Still, I will always have a fondness for where we live presently. It’s a weird place; my neighbor, a man-bunned skateboarder named Peaches, explains that a lot of drug deals go down outside, as it’s just a few blocks off Lyndale and 94. Prince lived down the street in the 80s; the apartment is aware of its Uptowniness, and is accordingly shitty, with a ceiling that actually fell down once, radiators that clank, and walls that are pretty much useless as noise filters. (Sorry, Aaron.)
I have spent a lot of anxious nights in this apartment – a lot of time trying to convince myself that it isn’t as bad as I think it will be, and then turning around to find out, no, it’s worse.
I’ve written a lot of pages, most of it awful. I’ve drank a lot of wine.
I’ve entertained a lot of guests – two serious-ish boyfriends, both of whom left, and some romantic ephemera.
I’ve not cooked very much. I’ve badly misused my roommates’ Tupperware. I’ve procrastinated on laundry until the basket tips over.
And I’ve thought, over and over again, that this is not a real life, this is not how real adults live, look at everyone on Facebook with their families and bachelorette parties and wholesome hiking trips.
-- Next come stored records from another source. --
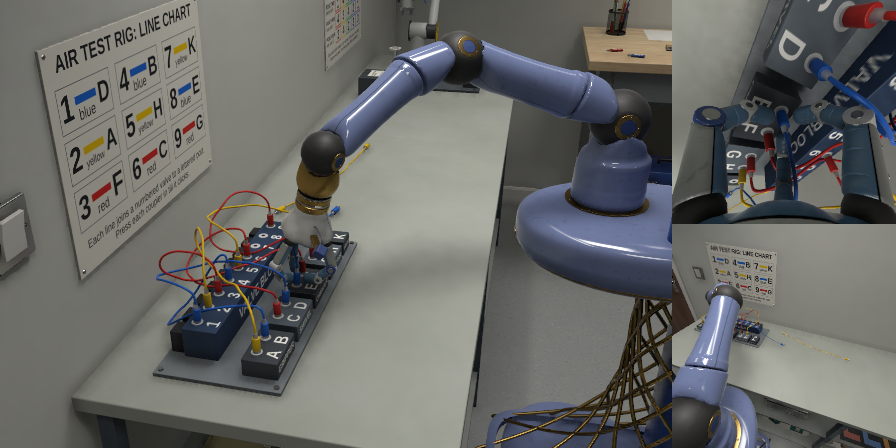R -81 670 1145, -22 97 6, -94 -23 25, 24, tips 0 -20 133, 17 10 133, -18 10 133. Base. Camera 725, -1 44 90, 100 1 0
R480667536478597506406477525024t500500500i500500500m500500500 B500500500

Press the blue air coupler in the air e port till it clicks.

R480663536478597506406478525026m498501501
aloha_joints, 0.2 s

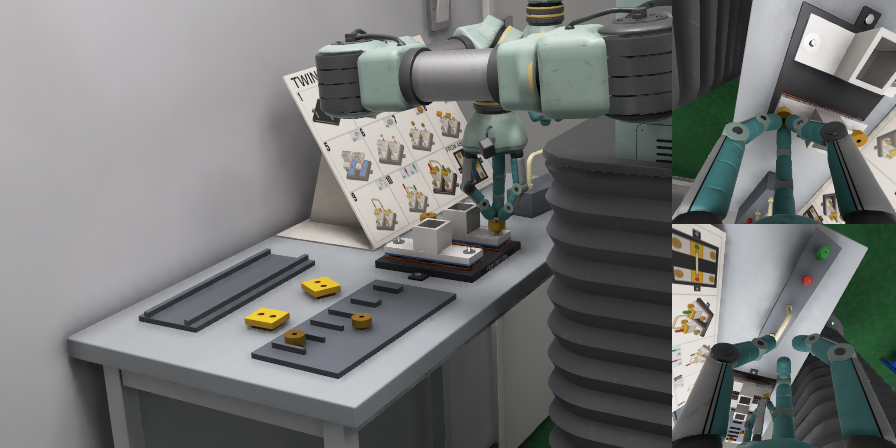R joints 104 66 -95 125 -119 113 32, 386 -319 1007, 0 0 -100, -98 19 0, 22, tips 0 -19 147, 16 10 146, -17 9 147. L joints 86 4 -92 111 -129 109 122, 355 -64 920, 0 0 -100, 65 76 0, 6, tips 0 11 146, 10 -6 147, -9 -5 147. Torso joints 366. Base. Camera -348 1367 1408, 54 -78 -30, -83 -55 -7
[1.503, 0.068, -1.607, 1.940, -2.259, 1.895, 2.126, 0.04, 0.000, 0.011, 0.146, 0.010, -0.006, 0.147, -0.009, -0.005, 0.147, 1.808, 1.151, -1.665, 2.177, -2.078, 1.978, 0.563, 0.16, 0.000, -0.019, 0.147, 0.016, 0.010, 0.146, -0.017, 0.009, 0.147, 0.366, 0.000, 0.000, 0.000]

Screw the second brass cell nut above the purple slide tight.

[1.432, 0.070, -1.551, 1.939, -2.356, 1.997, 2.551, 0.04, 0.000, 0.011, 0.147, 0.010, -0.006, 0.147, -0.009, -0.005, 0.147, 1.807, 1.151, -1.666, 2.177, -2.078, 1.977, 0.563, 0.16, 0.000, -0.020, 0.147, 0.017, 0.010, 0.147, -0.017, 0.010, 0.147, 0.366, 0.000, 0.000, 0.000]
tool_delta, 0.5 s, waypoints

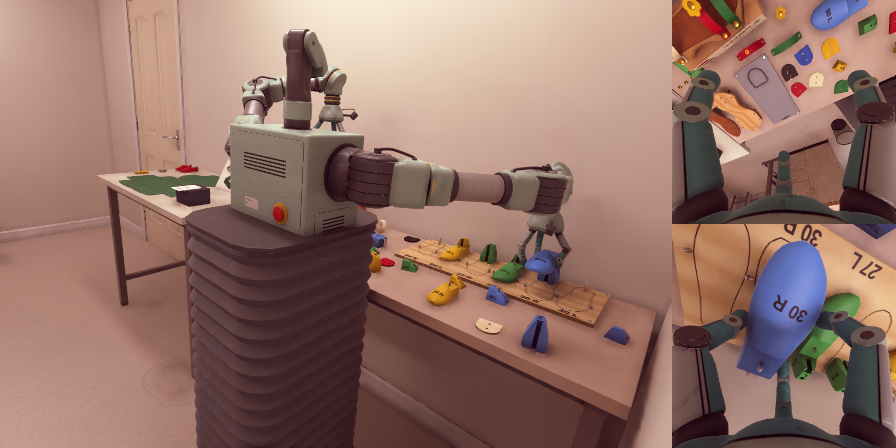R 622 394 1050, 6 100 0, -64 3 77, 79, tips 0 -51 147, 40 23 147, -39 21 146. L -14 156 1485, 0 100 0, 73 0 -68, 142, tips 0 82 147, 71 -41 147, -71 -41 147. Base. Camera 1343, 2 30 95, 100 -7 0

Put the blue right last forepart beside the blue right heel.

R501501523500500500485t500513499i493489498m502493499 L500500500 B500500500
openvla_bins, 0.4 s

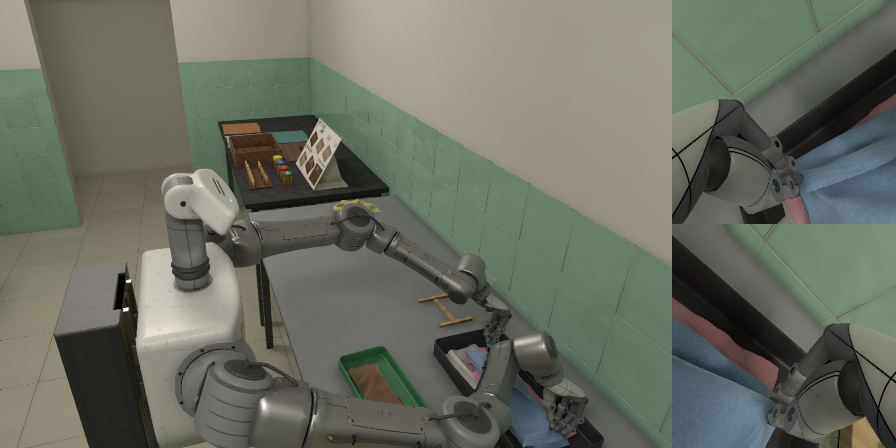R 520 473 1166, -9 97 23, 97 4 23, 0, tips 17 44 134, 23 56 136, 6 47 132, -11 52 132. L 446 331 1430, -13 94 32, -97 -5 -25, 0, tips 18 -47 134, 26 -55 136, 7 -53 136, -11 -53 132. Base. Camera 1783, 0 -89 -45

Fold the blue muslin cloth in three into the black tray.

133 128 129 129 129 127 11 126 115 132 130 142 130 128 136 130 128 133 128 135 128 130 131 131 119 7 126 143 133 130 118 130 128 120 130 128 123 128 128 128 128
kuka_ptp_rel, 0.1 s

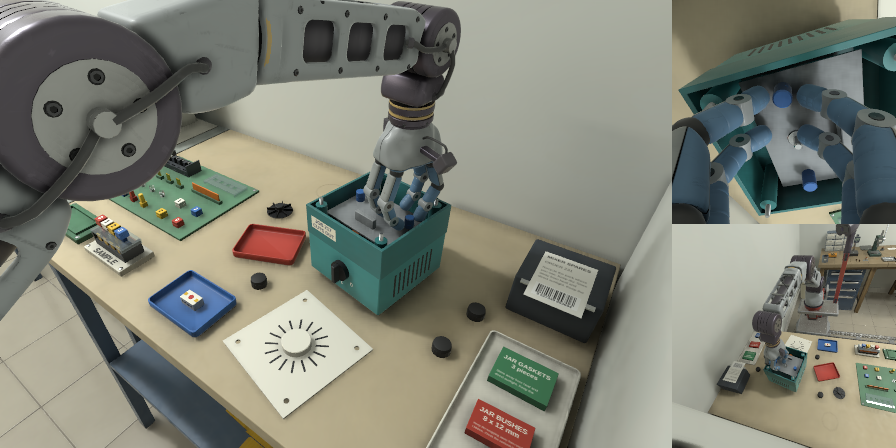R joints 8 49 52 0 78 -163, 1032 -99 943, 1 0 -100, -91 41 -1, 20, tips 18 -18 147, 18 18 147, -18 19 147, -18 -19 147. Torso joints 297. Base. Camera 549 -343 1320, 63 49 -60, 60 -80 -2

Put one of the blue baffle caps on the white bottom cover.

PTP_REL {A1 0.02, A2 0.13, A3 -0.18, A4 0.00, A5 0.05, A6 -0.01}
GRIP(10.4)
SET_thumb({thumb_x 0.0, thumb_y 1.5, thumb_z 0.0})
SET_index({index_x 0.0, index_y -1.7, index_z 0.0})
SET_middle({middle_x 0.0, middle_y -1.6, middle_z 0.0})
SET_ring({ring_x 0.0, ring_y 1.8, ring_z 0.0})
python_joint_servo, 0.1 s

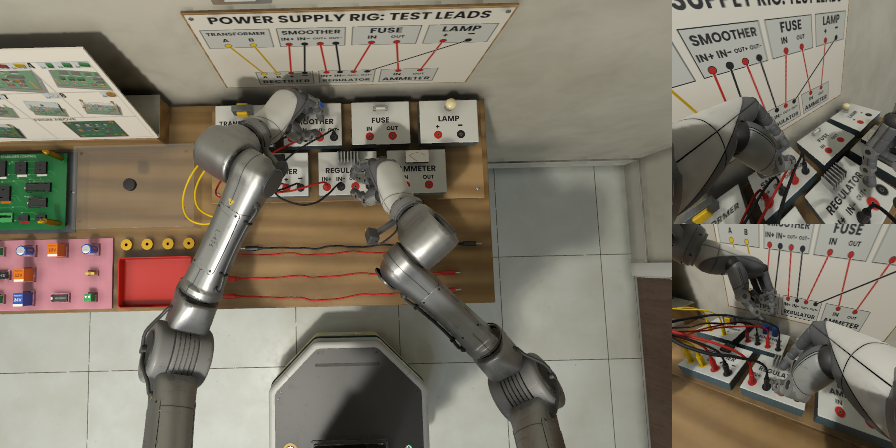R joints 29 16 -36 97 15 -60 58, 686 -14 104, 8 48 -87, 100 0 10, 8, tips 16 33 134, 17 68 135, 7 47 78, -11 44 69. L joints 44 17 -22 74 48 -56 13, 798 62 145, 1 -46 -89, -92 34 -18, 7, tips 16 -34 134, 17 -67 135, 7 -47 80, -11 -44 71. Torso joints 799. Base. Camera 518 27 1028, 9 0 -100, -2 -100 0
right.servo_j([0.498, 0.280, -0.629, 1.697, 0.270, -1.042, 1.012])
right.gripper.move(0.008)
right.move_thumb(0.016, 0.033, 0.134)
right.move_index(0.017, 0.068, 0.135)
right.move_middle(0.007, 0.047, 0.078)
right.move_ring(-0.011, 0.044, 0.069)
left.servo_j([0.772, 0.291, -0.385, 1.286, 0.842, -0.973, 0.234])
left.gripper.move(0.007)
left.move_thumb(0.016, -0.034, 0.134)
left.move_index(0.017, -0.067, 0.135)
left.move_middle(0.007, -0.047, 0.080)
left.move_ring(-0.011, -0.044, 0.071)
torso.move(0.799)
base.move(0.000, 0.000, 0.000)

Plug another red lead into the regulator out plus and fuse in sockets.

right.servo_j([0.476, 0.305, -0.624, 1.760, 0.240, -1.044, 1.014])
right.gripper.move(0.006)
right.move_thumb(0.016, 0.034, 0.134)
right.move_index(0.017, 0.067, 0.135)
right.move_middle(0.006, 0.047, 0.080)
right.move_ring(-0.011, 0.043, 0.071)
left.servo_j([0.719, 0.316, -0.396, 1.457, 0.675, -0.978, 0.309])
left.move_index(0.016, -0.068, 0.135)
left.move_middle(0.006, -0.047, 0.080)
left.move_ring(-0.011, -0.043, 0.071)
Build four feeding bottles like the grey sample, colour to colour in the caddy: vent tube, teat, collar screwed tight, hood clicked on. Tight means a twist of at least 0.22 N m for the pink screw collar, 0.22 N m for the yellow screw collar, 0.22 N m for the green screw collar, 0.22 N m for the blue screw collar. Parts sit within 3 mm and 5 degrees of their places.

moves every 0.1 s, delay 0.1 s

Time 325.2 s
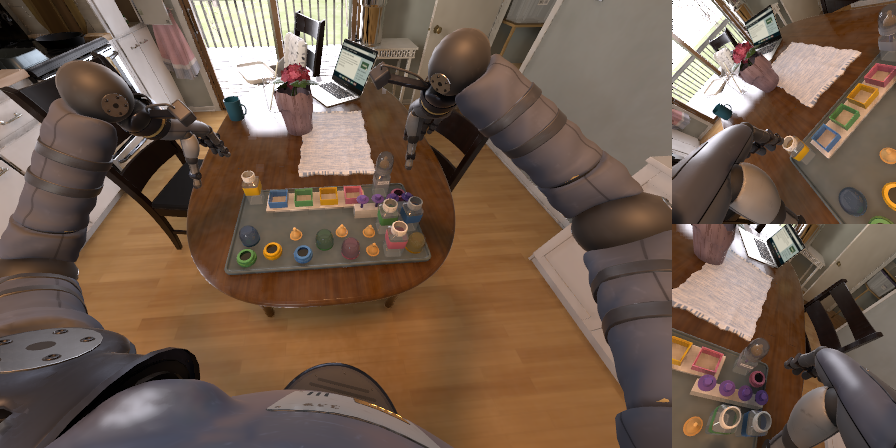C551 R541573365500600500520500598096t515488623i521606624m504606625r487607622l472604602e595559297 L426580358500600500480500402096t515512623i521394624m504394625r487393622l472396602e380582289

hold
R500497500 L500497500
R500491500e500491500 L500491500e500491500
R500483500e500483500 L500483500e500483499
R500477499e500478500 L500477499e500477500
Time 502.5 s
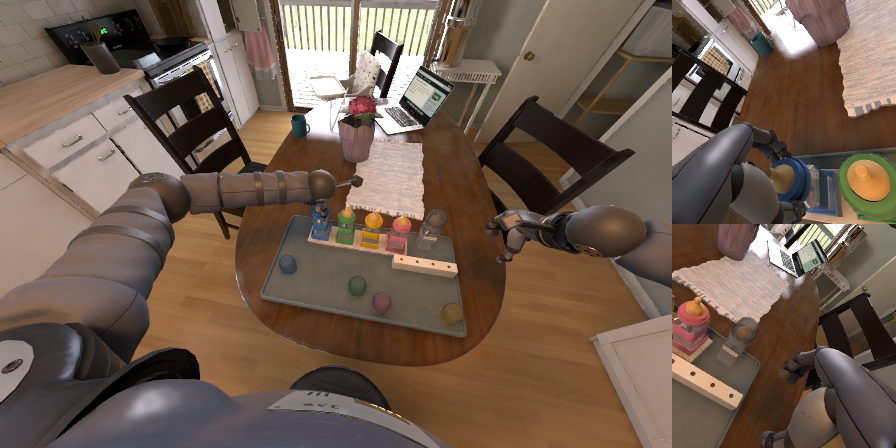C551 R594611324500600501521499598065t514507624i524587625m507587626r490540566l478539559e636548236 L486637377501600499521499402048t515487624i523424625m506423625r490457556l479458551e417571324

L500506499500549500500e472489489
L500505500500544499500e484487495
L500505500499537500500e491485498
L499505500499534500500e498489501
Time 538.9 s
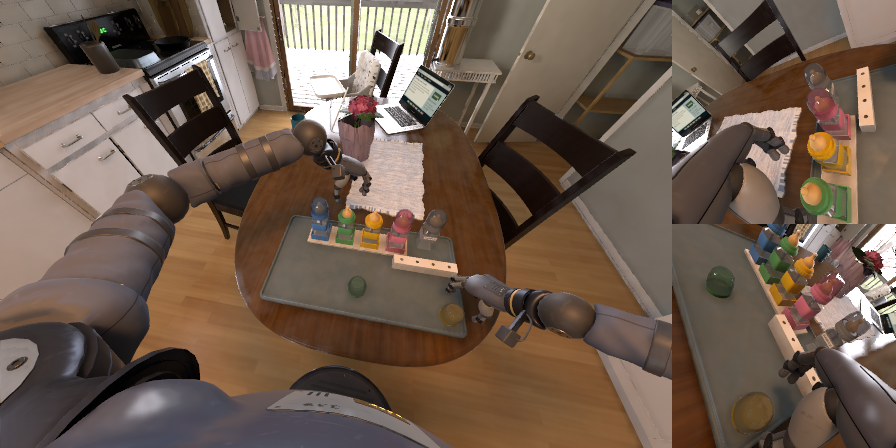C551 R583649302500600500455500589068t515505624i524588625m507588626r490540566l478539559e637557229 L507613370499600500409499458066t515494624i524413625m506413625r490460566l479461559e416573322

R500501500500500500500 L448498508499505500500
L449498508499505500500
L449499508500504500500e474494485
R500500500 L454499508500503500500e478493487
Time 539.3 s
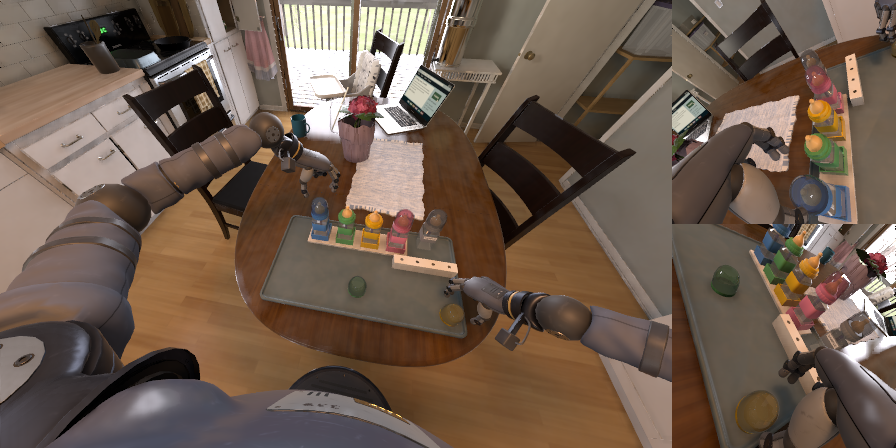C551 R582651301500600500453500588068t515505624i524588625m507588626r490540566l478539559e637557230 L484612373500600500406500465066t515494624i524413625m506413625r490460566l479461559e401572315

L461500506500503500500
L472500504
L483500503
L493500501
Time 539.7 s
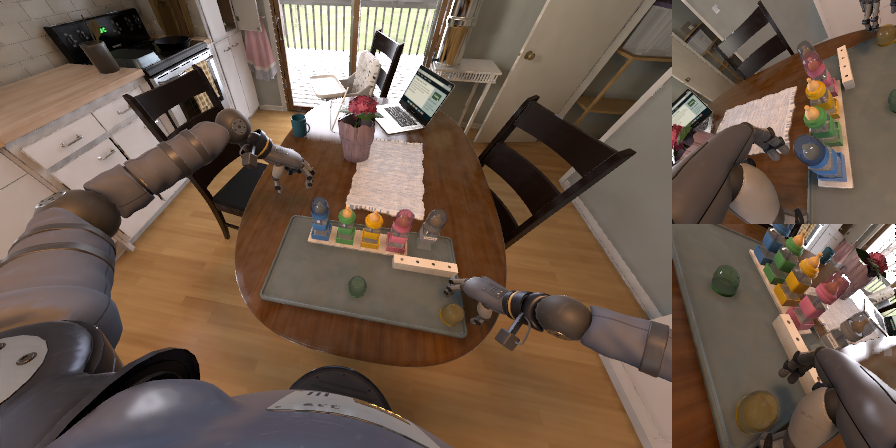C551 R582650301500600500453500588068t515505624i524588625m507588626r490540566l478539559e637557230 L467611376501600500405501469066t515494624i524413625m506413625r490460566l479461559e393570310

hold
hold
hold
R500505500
I’m aware that there’s a phrase for this thinking, but it doesn’t help in the moment, when I wake up to my laundry glowering at me, and then – when I rise – my own face.
Because that’s the thing about this apartment: it’s covered in mirrors. A trick to make it look bigger, no doubt, but a cruel one, because there are just so many opportunities to stare yourself in your eyes. Directly when you wake; just before you leave the house; midway down the stairs, you can whirl for a final reflection. Who am I, this apartment asks a person continually, and who do I like, and how do I look?
And the miracle of this is that – in this weird, often-awful year – I’ve found some answers.
When they did the CT scan, I wanted to ask to see it – maybe they could point it out, maybe I could literally see my prefrontal cortex developing. Because I can feel it fusing shut, the thing that was supposed to fuse in my mid-twenties and make me a better decision-maker, a better listener. It’s happening. I’m learning. It’s taking a while, but I’m figuring it out. I know something I didn’t before – something hard to put into words – something I didn’t expect to know, before, but now I do, and now it’s time to move on and to learn the next thing.
In other words: I’ve learned to trust my gut, even when it’s exploding.
Sorry for the pun. I guess I’m more prone to stupid wordplay when I’m this grateful to be alive.